The next day, I started my iMac up while holding down Command-V, the cue for the Mac to boot in “verbose mode,” which shows a scary cascade of text information at the beginning and end of the startup process. When I shut down at the end of the night, I finally had some new information:

Failed to send exception EXC_CORPSE_NOTIFY. error code: 5 for pid 57024
Wed Jan 13 21:11:05 2016 iMonkey.local com.apple.xpc.launchd[1]

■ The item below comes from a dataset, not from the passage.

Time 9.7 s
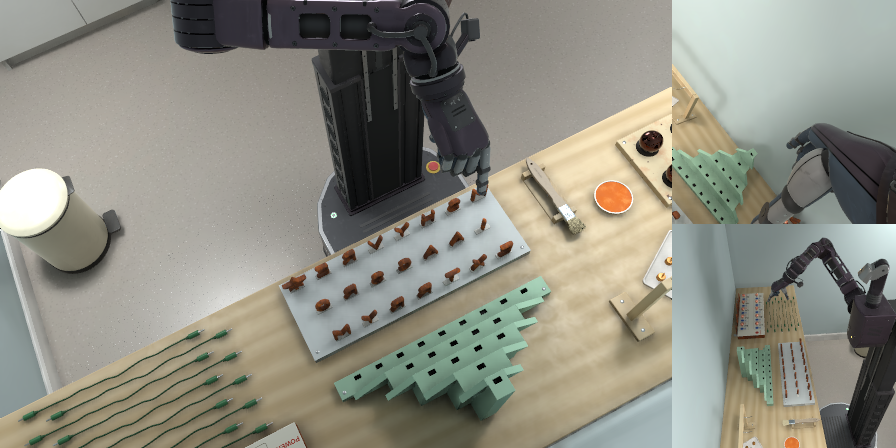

Yes, there’s a bizarre error code called “corpse notify.” Whatever. At least I now knew something! It appeared that a process (in this case, one with id 57024) was getting in the way of my shutdown. Hooray! Now to open Activity Monitor and see which process that…

…oh, right. My computer’s locked up and shutting down. I can’t look at the process ID. And process IDs change from boot to boot.

My old pal Matt Deatherage solved the issue by suggesting that before I shut down, I open Terminal and save a list of all my existing processes, so that I could then compare that list to whatever process was holding up my Mac.

So at the end of the day, when I was ready to shut down (after once again having started up in verbose mode), I opened Terminal and typed

ps -x > dump.txt

…which generated a textfile with a list of all of those processes. Then I shut down, wrote down the process ID of the item that might be hanging up the shutdown, manually powered off the iMac, rebooted, and opened that dump.txt file in BBEdit, then searched for the appropriate process ID. Here’s the result:

  459 ??         0:00.21 /Applications/Utilities/Adobe Creative Cloud/CoreSync/Core Sync.app/Contents/Frameworks/AdobeCrashReporter.framework/Versions/A/AdobeCRDaemon.app/Contents/MacOS/AdobeCRDaemon

Well, well. My culprit appeared to be Adobe Creative Cloud Crash Reporter Daemon. That’s right, a tool designed to help Adobe improve its software quality was causing my iMac to fail to shut down every night. I am surprised Creative Cloud didn’t collapse into itself right then in a fit of irony.

I don’t want to get rid of Adobe Creative Cloud. I’ve been using Photoshop for two decades and don’t plan to stop now. Instead, I dug into the Creative Cloud app package and deleted the AdobeCRDaemon itself—with more than a little bit of glee—in the hopes that I’d still be able to launch Photoshop without that element around.

It took some detective work, but at least this story has a happy ending: These days my Mac shuts down when I tell it to.